Published in:
Open Access
01-12-2019 | Lymphoma | Case report
Molecular tumor analysis and liquid biopsy: a feasibility investigation analyzing circulating tumor DNA in patients with central nervous system lymphomas
Authors:
Anne-Katrin Hickmann, Maximilian Frick, Dirk Hadaschik, Florian Battke, Markus Bittl, Oliver Ganslandt, Saskia Biskup, Dennis Döcker
Published in:
BMC Cancer
|
Issue 1/2019
Login to get access
Abstract
Background
Central nervous system lymphomas (CNSL) is a devastating disease.
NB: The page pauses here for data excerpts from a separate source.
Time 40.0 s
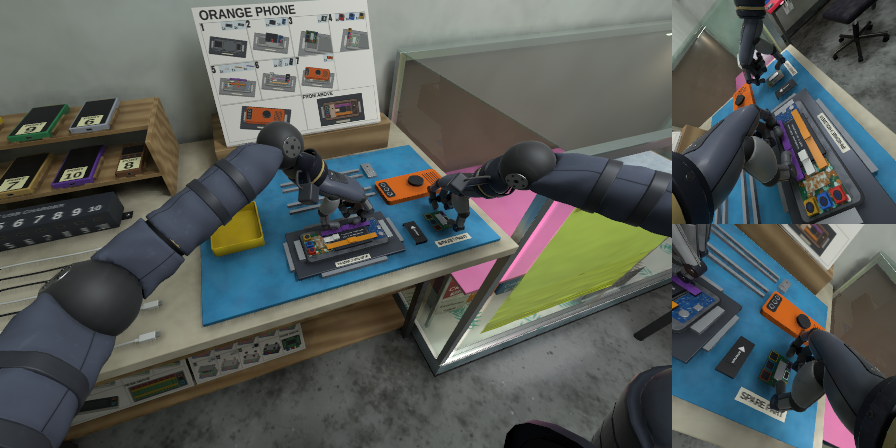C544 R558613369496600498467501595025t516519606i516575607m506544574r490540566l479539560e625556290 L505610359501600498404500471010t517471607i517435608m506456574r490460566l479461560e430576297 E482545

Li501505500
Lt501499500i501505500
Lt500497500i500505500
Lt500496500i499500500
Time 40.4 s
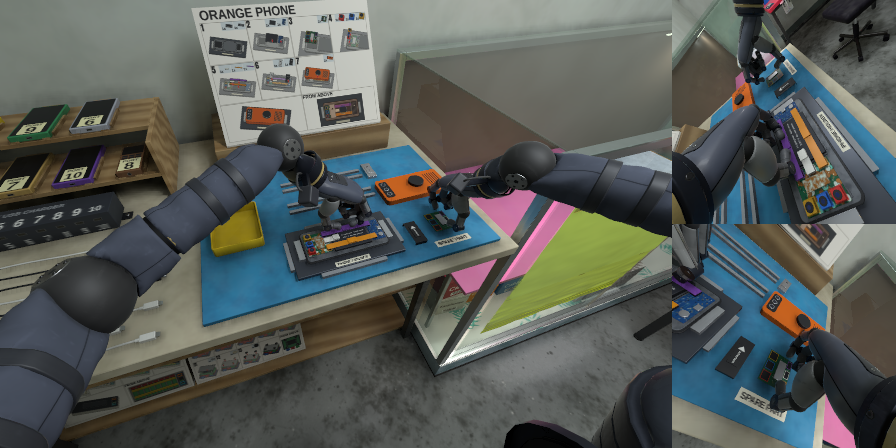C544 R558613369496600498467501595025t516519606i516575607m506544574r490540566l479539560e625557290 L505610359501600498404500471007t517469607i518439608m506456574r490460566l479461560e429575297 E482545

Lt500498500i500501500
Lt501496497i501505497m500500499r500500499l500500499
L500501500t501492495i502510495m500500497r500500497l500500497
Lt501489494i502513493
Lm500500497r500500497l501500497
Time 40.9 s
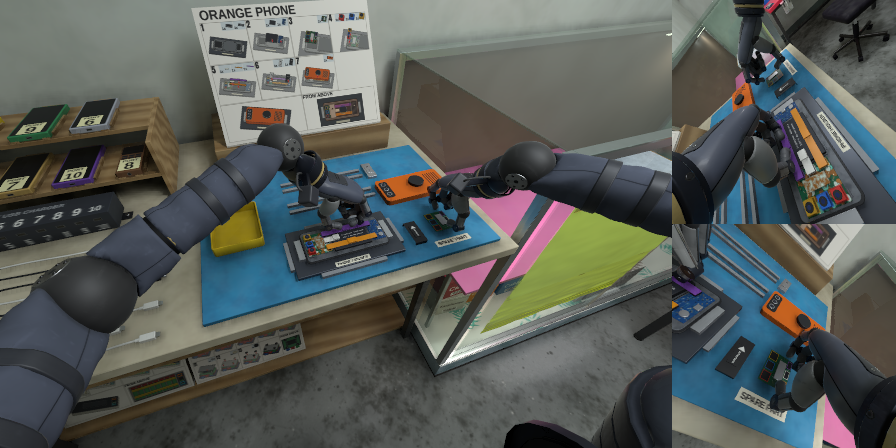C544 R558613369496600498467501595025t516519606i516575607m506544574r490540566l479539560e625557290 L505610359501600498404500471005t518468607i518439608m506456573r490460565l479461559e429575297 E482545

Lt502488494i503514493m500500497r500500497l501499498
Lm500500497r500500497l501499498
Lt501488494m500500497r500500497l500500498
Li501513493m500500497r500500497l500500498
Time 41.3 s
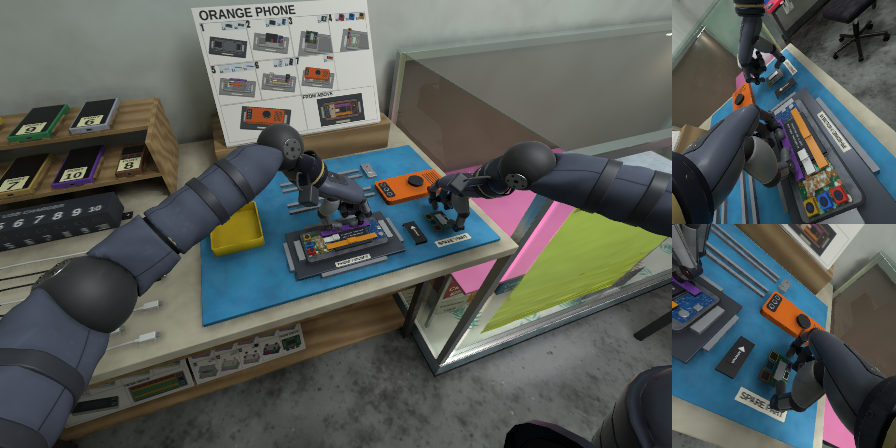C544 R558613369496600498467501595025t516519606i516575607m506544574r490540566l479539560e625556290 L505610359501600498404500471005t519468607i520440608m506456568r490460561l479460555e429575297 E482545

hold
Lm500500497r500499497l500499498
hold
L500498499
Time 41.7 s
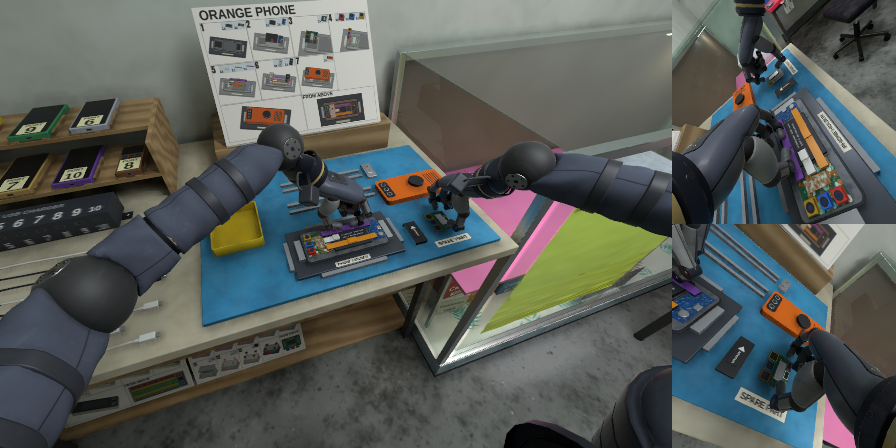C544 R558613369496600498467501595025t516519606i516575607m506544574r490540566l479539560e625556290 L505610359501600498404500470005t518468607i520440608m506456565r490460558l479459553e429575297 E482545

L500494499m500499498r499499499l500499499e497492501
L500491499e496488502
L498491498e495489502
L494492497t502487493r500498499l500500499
Currently, a confirmatory biopsy is required prior to treatment.
Objective
Our investigation aims to prove the feasibility of a minimally-invasive diagnostic approach for the molecular characterization of CNSL.
Methods
Tissue biopsies from 6 patients with suspected CNSL were analyzed using a 649gene next-generation sequencing (NGS) tumor panel (tumor vs. reference tissue (EDTA-blood)). The individual somatic mutation pattern was used as a basis for the digital PCR analyzing circulating tumor DNA (ctDNA) from plasma and cerebrospinal fluid (CSF) samples, identifying one selected tumor mutation during this first step of the feasibility investigation.
Results
NGS-analysis of biopsy tissue revealed a specific somatic mutation pattern in all confirmed lymphoma samples (n = 5, NGS-sensitivity 100%) and none in the sample identified as normal brain tissue (NGS-specificity 100%). cfDNA-extraction was dependent on the extraction-kit used and feasible in 3 samples, in all of which somatic mutations were detectable (100%). Analysis of CSF-derived cfDNA was superior to plasma-derived cfDNA and routine microscopic analysis (lymphoma cells: n = 2, 40%). One patient showed a divergent molecular pattern, typical of Burkitt-Lymphoma (HIV+, serologic evidence of EBV-infection). Lumbar puncture was tolerated without complications, whereas biopsy caused 3 hemorrhages.
Conclusions
Our investigation provides evidence that analysis of cfDNA in central nervous system tumors is feasible using the described protocol. Molecular characterization of CNSL could be achieved by analysis of CSF-derived cfDNA. Knowledge of a tumor’s specific mutation pattern may allow initiation of targeted therapies, treatment surveillance and could lead to minimally-invasive diagnostics in the future.